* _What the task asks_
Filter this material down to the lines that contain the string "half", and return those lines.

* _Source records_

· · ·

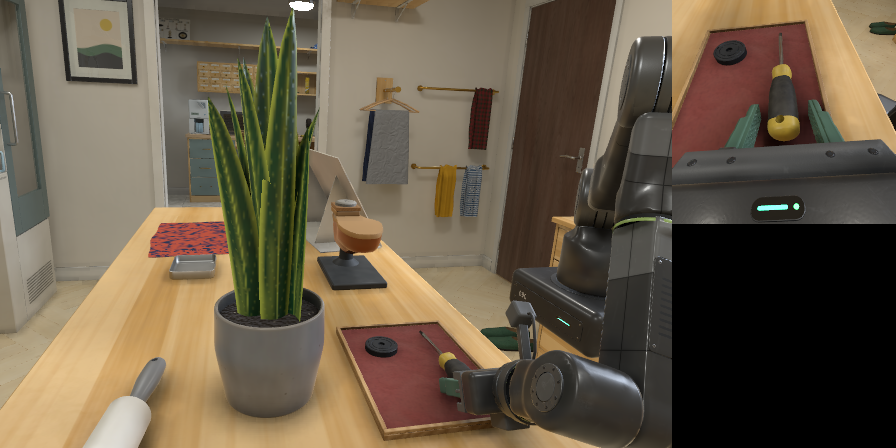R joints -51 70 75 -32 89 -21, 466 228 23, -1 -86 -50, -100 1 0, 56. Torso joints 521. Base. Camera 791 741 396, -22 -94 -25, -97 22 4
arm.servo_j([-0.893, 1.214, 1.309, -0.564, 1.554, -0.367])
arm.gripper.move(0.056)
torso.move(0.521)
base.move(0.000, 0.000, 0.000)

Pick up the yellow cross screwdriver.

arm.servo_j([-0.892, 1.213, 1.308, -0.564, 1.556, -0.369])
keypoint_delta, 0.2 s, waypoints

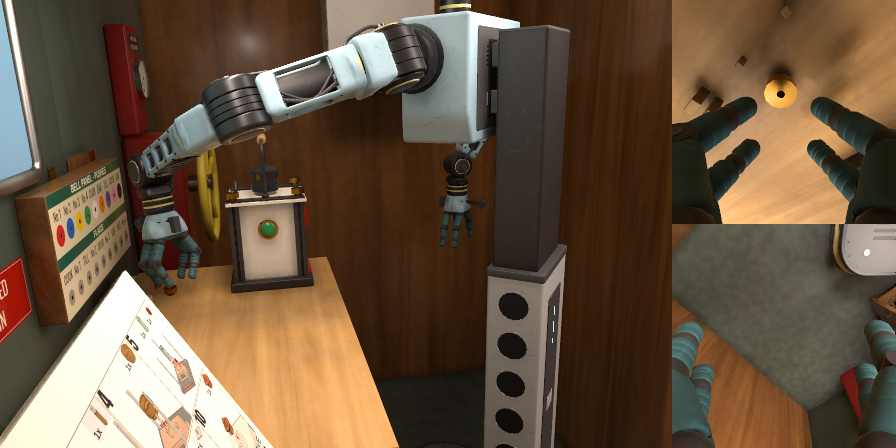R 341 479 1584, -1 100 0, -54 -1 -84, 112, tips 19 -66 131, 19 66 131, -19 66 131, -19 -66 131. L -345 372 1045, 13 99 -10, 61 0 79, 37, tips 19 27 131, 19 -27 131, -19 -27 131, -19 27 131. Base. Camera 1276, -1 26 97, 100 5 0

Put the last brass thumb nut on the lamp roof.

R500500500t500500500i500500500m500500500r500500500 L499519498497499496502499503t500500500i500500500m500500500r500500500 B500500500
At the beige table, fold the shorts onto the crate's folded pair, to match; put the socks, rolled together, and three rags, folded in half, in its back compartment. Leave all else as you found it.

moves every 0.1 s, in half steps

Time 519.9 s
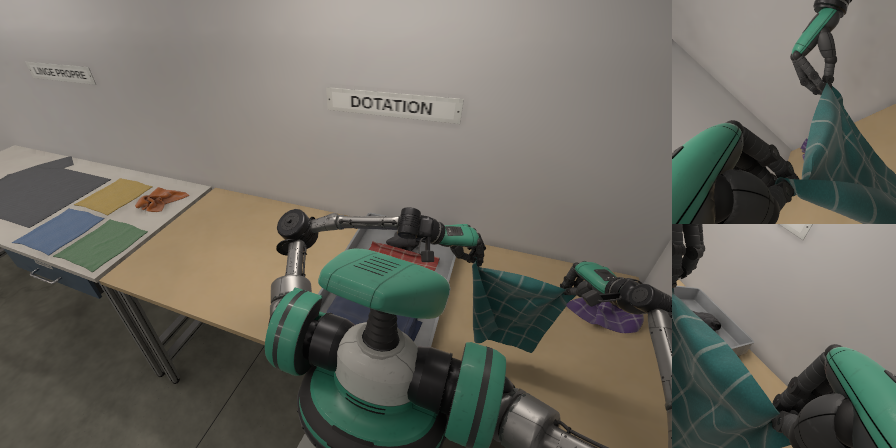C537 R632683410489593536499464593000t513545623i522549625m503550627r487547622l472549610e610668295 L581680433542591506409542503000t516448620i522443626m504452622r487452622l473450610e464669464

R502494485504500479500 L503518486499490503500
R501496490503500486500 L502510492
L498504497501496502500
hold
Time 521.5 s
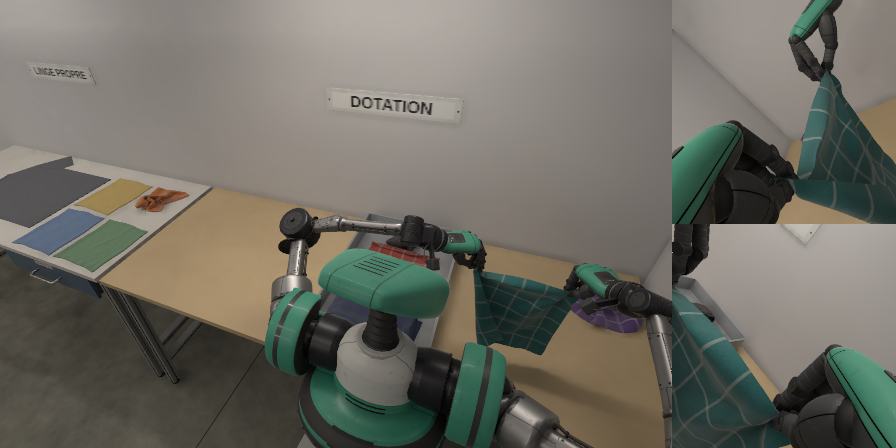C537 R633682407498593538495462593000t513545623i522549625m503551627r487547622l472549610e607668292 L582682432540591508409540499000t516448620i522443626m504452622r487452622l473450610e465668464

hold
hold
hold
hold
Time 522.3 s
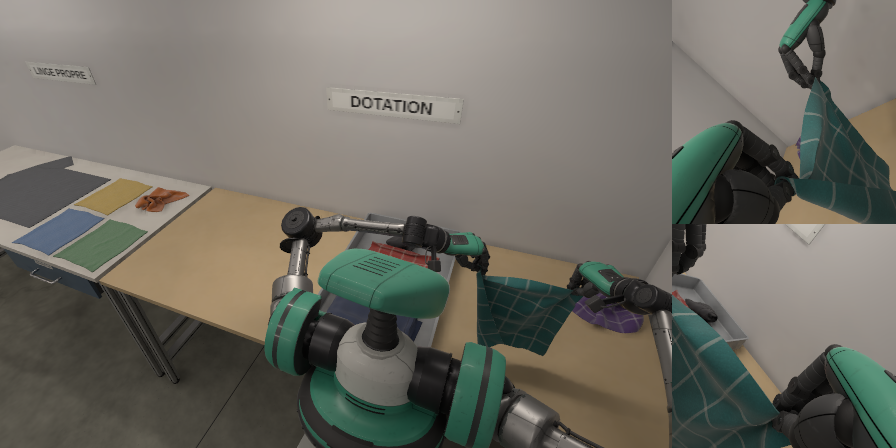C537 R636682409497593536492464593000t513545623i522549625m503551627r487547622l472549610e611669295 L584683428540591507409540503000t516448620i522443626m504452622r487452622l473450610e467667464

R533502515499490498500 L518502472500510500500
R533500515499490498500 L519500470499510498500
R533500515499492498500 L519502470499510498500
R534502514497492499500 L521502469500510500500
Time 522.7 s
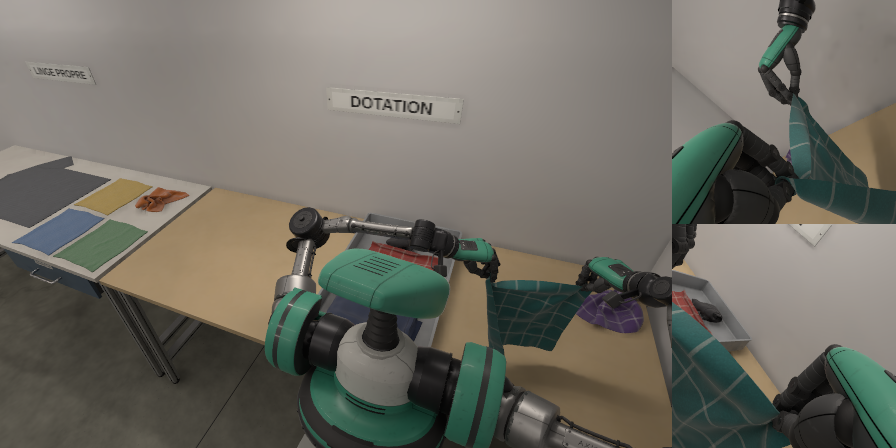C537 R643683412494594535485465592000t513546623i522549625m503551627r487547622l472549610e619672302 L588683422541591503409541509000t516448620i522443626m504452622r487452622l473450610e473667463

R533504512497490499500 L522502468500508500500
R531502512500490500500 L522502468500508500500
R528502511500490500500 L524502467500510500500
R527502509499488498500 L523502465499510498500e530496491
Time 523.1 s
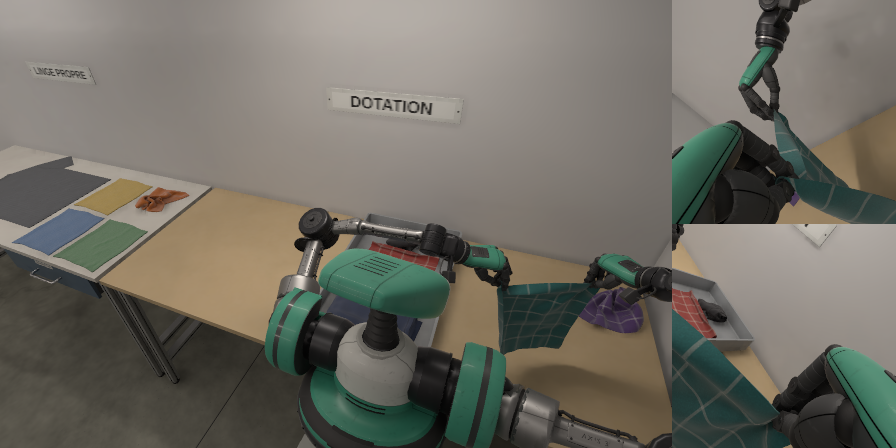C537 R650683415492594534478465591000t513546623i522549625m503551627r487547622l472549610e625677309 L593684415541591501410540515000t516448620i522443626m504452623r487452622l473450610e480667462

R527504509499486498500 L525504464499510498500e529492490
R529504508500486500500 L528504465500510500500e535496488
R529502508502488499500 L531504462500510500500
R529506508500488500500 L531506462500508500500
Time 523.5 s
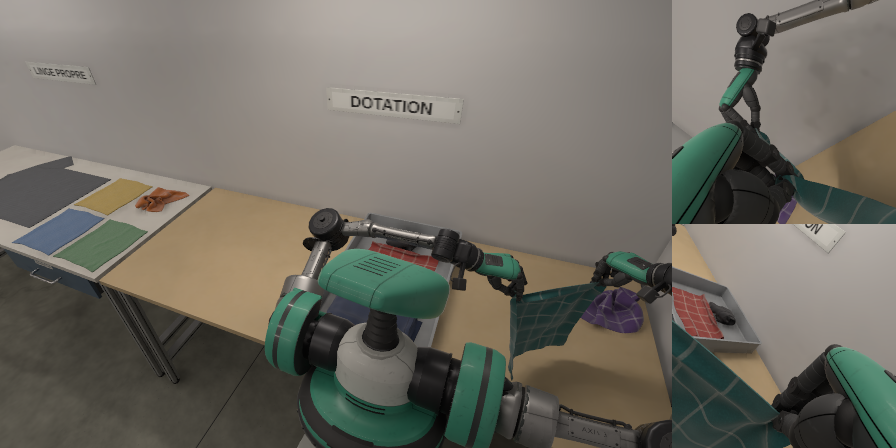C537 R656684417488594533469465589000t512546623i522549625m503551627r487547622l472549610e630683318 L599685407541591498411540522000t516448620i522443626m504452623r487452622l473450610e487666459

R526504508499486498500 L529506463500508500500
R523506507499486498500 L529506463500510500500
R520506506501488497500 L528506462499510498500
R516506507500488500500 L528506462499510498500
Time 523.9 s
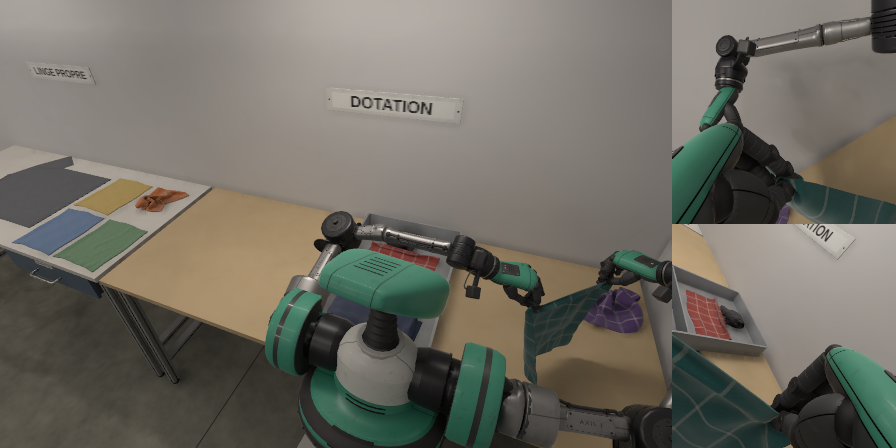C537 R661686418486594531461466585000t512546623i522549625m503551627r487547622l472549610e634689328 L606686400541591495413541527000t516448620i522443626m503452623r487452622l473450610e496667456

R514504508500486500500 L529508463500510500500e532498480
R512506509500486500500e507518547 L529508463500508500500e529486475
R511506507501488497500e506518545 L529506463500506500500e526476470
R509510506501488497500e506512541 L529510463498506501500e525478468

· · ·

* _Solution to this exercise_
At the beige table, fold the shorts onto the crate's folded pair, to match; put the socks, rolled together, and three rags, folded in half, in its back compartment. Leave all else as you found it.
moves every 0.1 s, in half steps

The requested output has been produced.